Growable Realizations: a Powerful Approach to the Buratti-Horak-Rosa Conjecture

TL;DR

The paper introduces growable realizations to prove new cases of the Buratti-Horak-Rosa Conjecture, simplifying proofs and expanding known results for Hamiltonian paths with prescribed edge lengths in complete graphs.

Contribution

It presents a novel method called growable realizations, enabling simpler proofs and new solutions for the conjecture, including complete and partial results for specific underlying sets.

Findings

Complete solution for underlying sets in {1,4,5} and {1,2,3,4}

Partial result for sets of the form {1, x, 2x}

Simplified proofs and new instances of the conjecture

Abstract

Label the vertices of the complete graph $K_v$ with the integers $\{ 0, 1, \ldots, v-1 \}$ and define the length of the edge between $x$ and $y$ to be $\min( |x-y| , v - |x-y| )$. Let $L$ be a multiset of size $v-1$ with underlying set contained in $\{ 1, \ldots, \lfloor v/2 \rfloor \}$. The Buratti-Horak-Rosa Conjecture is that there is a Hamiltonian path in $K_v$ whose edge lengths are exactly $L$ if and only if for any divisor $d$ of $v$ the number of multiples of $d$ appearing in $L$ is at most $v-d$. We introduce "growable realizations," which enable us to prove many new instances of the conjecture and to reprove known results in a simpler way.

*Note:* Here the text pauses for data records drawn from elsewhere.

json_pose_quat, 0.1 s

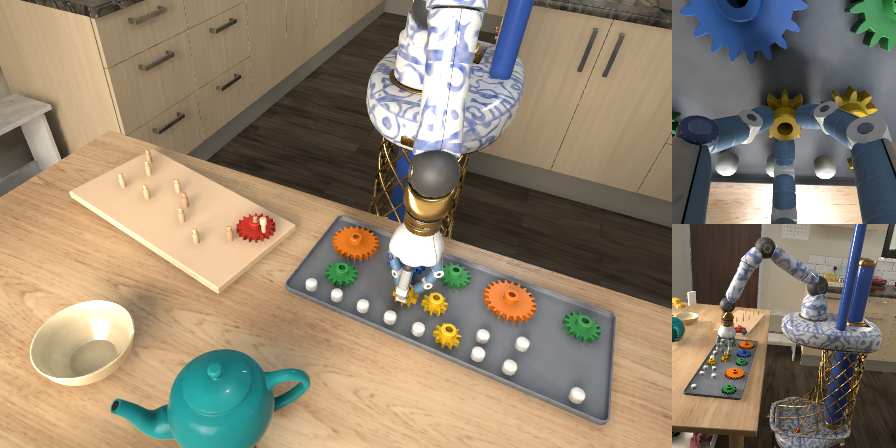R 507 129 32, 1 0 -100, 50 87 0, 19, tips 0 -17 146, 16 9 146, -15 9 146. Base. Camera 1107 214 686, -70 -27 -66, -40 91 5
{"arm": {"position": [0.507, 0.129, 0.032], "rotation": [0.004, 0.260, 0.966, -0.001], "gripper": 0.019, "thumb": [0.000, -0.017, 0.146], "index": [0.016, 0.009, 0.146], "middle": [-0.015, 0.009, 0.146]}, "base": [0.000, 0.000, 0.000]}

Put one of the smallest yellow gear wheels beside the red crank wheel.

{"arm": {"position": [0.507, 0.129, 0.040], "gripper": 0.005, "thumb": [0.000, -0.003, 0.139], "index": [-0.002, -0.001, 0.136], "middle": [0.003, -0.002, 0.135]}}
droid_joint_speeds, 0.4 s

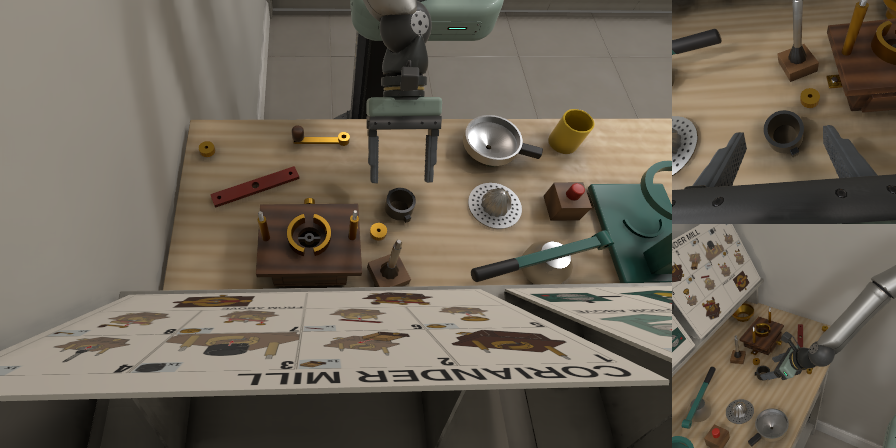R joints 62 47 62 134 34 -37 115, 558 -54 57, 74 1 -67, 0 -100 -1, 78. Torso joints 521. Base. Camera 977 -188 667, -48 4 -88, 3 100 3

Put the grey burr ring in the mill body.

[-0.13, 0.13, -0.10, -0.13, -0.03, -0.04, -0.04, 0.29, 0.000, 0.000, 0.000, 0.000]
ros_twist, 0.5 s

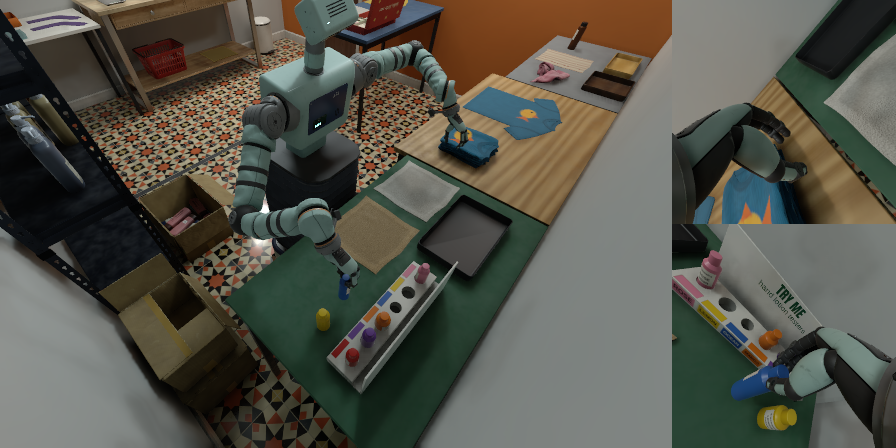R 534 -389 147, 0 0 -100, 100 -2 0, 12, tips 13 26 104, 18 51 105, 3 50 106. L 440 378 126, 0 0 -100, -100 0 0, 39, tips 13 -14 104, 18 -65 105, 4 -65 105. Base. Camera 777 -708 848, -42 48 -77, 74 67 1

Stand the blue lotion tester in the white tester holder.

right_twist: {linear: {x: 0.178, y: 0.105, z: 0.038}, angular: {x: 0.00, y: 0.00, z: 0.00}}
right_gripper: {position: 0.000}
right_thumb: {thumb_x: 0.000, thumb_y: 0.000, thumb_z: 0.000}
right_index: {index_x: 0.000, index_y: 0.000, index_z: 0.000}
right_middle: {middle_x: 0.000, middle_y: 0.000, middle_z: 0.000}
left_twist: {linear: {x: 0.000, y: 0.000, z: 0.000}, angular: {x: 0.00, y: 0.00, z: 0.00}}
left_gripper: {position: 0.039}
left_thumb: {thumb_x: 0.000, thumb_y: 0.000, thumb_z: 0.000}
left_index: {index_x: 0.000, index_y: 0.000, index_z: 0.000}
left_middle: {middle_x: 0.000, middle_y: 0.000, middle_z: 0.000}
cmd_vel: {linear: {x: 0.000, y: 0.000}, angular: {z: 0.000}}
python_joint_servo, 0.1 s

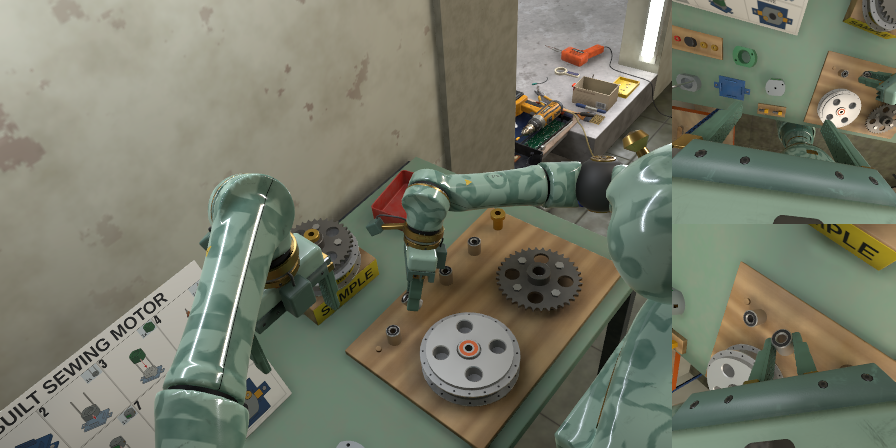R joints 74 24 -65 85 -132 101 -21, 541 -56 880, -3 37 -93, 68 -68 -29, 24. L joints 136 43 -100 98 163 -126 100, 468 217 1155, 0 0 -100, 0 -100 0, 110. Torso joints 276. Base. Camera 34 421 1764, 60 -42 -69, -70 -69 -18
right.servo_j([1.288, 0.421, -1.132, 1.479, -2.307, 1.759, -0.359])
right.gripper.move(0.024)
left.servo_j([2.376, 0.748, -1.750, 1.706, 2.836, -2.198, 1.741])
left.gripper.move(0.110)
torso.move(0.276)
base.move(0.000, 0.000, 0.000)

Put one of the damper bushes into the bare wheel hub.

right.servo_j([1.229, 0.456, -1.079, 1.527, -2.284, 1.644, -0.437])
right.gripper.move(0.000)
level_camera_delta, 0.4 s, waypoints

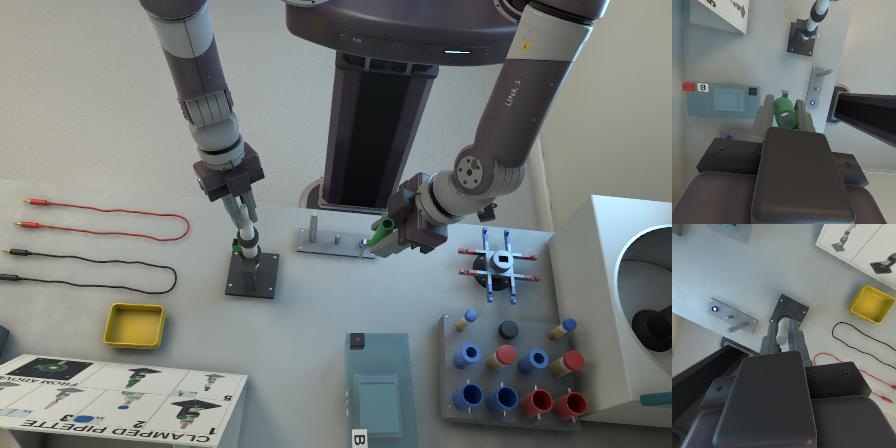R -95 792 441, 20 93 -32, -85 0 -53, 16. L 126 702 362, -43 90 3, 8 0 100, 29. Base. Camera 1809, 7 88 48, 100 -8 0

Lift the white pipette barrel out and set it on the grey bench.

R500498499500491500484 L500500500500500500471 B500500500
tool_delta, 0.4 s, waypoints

As examples of the new method, we give a complete solution when the underlying set is contained in $\{ 1,4,5 \}$ or in $\{ 1,2,3,4 \}$ and a partial result when the underlying set has the form $\{ 1, x, 2x \}$. We believe that for any set $U$ of positive integers there is a finite set of growable realizations that implies the truth of the Buratti-Horak-Rosa Conjecture for all but finitely many multisets with underlying set $U$.